Practical Python patterns

You don't need to write CUDA kernels. The ecosystem has done that for you.

CuPy — drop-in NumPy

Replace import numpy as np with import cupy as cp. API is nearly identical. Arrays live in VRAM.

🔥

PyTorch tensors

All operations on .to("cuda") tensors run on GPU automatically. The autograd engine also runs there.

🐼

cuDF / RAPIDS

GPU-accelerated DataFrames. Same pandas API, but groupby/merge/sort on millions of rows runs in milliseconds.

🧮

Numba @cuda.jit

Write custom GPU kernels in Python with @cuda.jit. Best for irregular workloads that libraries don't cover.

🔬

Profile first

Use torch.profiler or nsight to find the true bottleneck. Often it's data loading, not compute.

📦

Minimize transfers

CPU↔GPU copies are expensive. Move data once, do all work on-device, bring results back at the end only.

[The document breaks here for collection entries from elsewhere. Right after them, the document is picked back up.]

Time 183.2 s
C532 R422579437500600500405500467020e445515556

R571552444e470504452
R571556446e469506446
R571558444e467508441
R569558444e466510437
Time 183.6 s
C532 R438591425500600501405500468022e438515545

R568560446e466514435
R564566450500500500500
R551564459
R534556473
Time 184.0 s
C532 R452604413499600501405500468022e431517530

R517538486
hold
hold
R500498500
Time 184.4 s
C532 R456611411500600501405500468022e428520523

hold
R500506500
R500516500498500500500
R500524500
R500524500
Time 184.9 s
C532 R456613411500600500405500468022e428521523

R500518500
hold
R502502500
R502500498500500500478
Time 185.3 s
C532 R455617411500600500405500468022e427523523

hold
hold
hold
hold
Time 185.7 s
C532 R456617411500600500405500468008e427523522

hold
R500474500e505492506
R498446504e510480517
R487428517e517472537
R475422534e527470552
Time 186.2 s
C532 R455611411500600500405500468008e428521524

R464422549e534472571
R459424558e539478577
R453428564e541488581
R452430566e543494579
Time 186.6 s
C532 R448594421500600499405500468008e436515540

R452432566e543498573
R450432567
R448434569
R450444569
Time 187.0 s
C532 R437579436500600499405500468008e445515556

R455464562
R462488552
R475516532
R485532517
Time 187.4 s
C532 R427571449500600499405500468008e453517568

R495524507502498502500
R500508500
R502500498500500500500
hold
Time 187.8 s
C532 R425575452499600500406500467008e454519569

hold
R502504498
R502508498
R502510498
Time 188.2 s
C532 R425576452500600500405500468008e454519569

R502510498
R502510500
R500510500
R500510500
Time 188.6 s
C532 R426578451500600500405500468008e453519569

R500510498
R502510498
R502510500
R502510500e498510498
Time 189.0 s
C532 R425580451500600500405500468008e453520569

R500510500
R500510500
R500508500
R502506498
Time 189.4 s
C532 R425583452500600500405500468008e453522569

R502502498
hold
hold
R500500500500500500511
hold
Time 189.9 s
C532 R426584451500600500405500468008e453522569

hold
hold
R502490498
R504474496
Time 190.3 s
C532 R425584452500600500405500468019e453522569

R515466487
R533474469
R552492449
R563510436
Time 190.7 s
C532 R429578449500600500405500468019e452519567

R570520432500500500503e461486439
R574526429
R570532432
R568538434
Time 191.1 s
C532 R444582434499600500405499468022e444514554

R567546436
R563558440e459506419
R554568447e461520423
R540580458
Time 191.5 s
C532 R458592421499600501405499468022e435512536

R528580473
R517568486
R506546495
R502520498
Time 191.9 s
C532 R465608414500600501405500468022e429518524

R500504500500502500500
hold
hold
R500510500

CuPy example — Monte Carlo π estimation

monte_carlo_pi.py
import numpy as np
import cupy  as cp   # pip install cupy-cuda12x
import time

N = 100_000_000  # 100 million samples

# ── CPU version ─────────────────────────────────────────
t0 = time.perf_counter()
x, y   = np.random.rand(N), np.random.rand(N)
inside = (x**2 + y**2) <= 1.0
pi_cpu = 4 * inside.mean()
t_cpu  = time.perf_counter() - t0

# ── GPU version ─────────────────────────────────────────
t0 = time.perf_counter()
x, y   = cp.random.rand(N), cp.random.rand(N)  # generated in VRAM
inside = (x**2 + y**2) <= 1.0
pi_gpu = 4 * inside.mean()
cp.cuda.Stream.null.synchronize()               # wait for GPU
t_gpu  = time.perf_counter() - t0

print(f"CPU π ≈ {float(pi_cpu):.6f}  in {t_cpu:.2f}s")
print(f"GPU π ≈ {float(pi_gpu):.6f}  in {t_gpu:.3f}s")
print(f"Speedup: {t_cpu/t_gpu:.1f}×")
# Typical: CPU ~3.5s, GPU ~0.08s → ~40× speedup
08 — Mental Model

The one question to ask

"Can I apply the same operation
to a million independent things at once?"

If yes → GPU will likely help.
If no → stick with a fast CPU library.

The cost model is: transfer penalty + kernel launch overhead vs compute savings. For large, regular, embarrassingly parallel problems the savings dwarf the overhead. For small, branchy, sequential problems the overhead wins and you go slower.

Most real-world acceleration in ML and scientific computing comes not from writing CUDA directly, but from restructuring your problem as batched tensor operations and letting libraries like PyTorch, CuPy, or RAPIDS handle the GPU dispatch.